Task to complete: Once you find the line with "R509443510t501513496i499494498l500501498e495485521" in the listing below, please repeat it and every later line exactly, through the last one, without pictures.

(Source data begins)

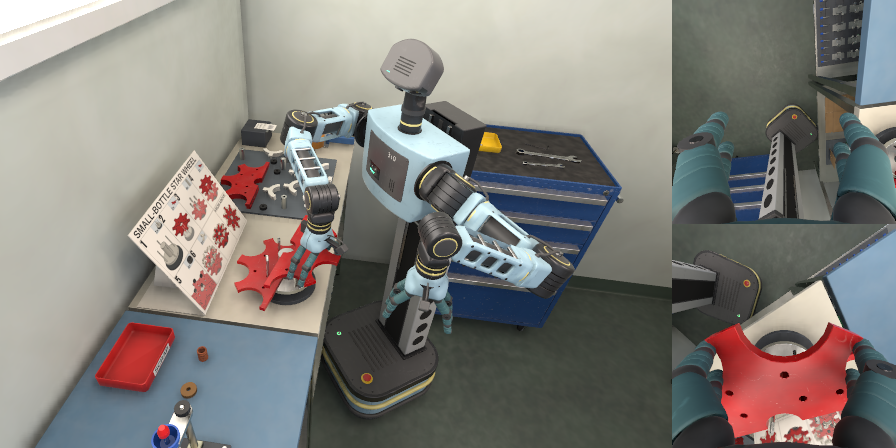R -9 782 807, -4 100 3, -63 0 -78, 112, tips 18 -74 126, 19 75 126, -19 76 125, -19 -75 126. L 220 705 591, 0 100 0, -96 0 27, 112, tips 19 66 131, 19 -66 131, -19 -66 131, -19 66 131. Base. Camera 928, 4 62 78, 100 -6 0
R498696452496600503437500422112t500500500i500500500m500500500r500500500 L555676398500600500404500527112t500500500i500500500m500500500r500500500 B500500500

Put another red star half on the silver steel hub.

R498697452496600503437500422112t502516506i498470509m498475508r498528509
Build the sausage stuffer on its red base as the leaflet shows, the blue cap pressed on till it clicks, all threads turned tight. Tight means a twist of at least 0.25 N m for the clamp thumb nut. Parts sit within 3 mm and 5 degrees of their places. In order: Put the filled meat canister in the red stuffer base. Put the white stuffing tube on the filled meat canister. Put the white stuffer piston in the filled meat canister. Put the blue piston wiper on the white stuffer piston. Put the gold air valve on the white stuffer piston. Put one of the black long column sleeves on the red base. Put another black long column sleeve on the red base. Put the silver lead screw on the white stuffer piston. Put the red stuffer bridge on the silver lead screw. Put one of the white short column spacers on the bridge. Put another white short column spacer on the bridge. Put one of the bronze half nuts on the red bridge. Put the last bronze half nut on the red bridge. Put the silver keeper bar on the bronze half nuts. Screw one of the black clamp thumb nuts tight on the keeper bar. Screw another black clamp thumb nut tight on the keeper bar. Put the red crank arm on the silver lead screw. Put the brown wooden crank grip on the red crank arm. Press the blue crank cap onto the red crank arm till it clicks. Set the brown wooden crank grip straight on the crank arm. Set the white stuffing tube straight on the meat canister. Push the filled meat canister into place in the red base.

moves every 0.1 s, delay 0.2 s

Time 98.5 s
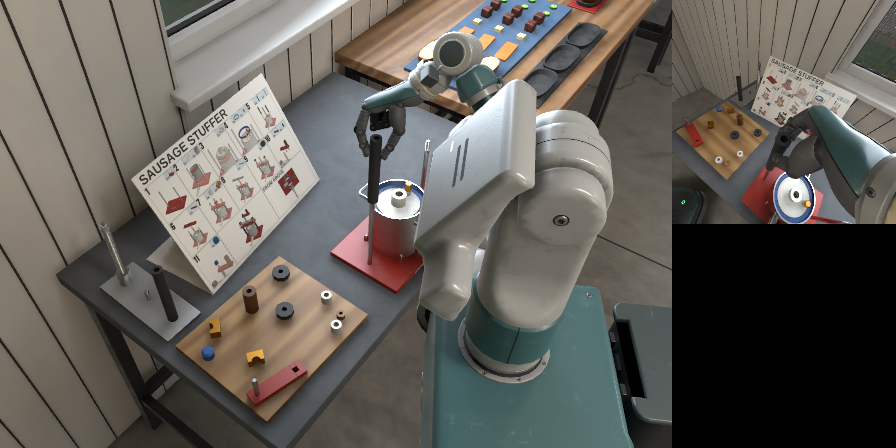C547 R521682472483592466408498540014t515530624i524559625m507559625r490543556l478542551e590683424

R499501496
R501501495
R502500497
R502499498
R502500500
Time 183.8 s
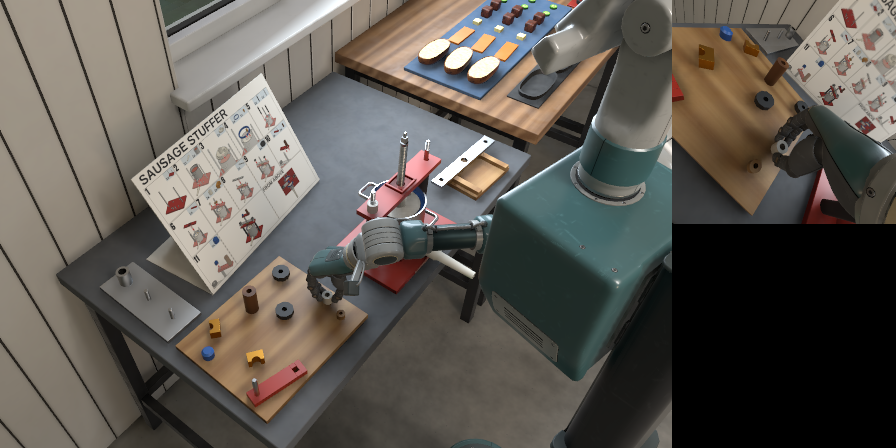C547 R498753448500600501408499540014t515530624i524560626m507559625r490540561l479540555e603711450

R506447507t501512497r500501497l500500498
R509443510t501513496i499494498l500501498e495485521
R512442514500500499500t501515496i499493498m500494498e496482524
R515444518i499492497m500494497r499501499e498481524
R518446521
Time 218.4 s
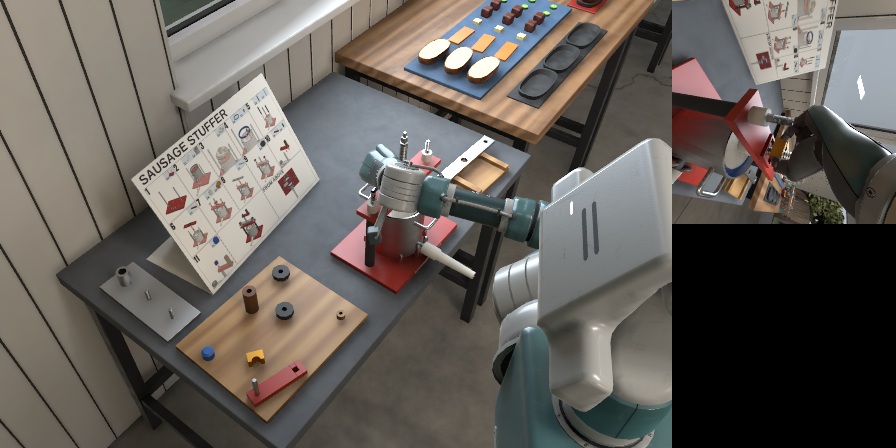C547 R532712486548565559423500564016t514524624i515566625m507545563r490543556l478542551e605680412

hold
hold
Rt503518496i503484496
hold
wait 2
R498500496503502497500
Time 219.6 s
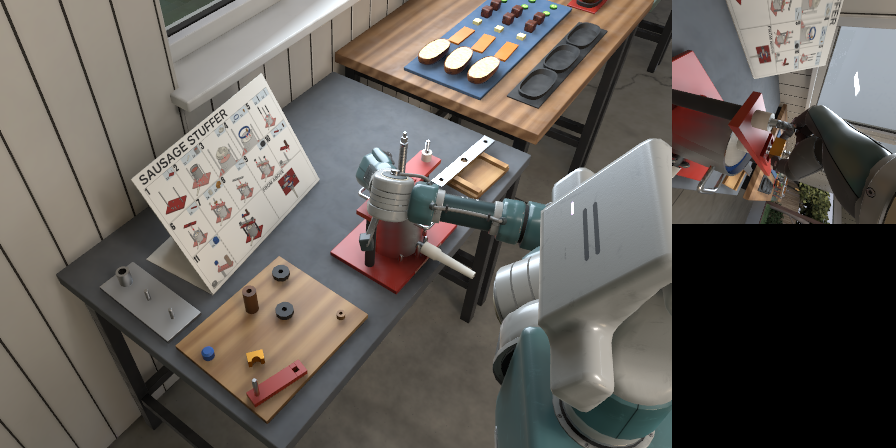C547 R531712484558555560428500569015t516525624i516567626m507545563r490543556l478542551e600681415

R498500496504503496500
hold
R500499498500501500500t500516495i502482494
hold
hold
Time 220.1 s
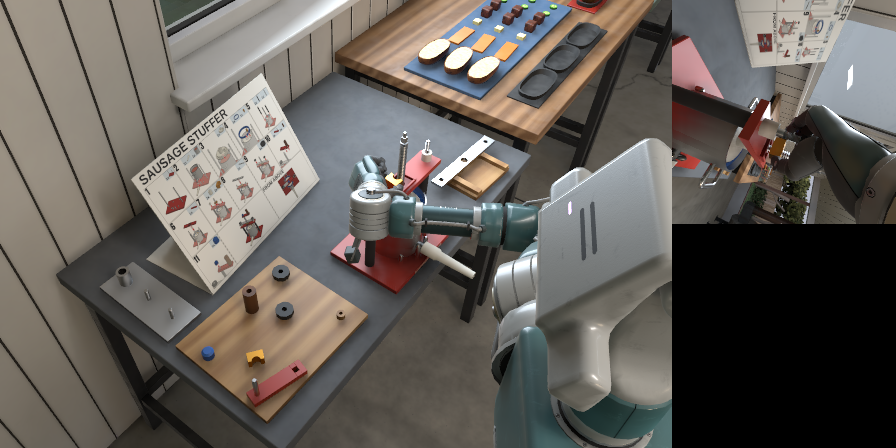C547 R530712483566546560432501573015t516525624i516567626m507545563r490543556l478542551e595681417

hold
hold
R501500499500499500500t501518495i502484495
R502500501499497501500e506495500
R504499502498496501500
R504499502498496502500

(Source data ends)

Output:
R509443510t501513496i499494498l500501498e495485521
R512442514500500499500t501515496i499493498m500494498e496482524
R515444518i499492497m500494497r499501499e498481524
R518446521
Time 218.4 s
C547 R532712486548565559423500564016t514524624i515566625m507545563r490543556l478542551e605680412

hold
hold
Rt503518496i503484496
hold
wait 2
R498500496503502497500
Time 219.6 s
C547 R531712484558555560428500569015t516525624i516567626m507545563r490543556l478542551e600681415

R498500496504503496500
hold
R500499498500501500500t500516495i502482494
hold
hold
Time 220.1 s
C547 R530712483566546560432501573015t516525624i516567626m507545563r490543556l478542551e595681417

hold
hold
R501500499500499500500t501518495i502484495
R502500501499497501500e506495500
R504499502498496501500
R504499502498496502500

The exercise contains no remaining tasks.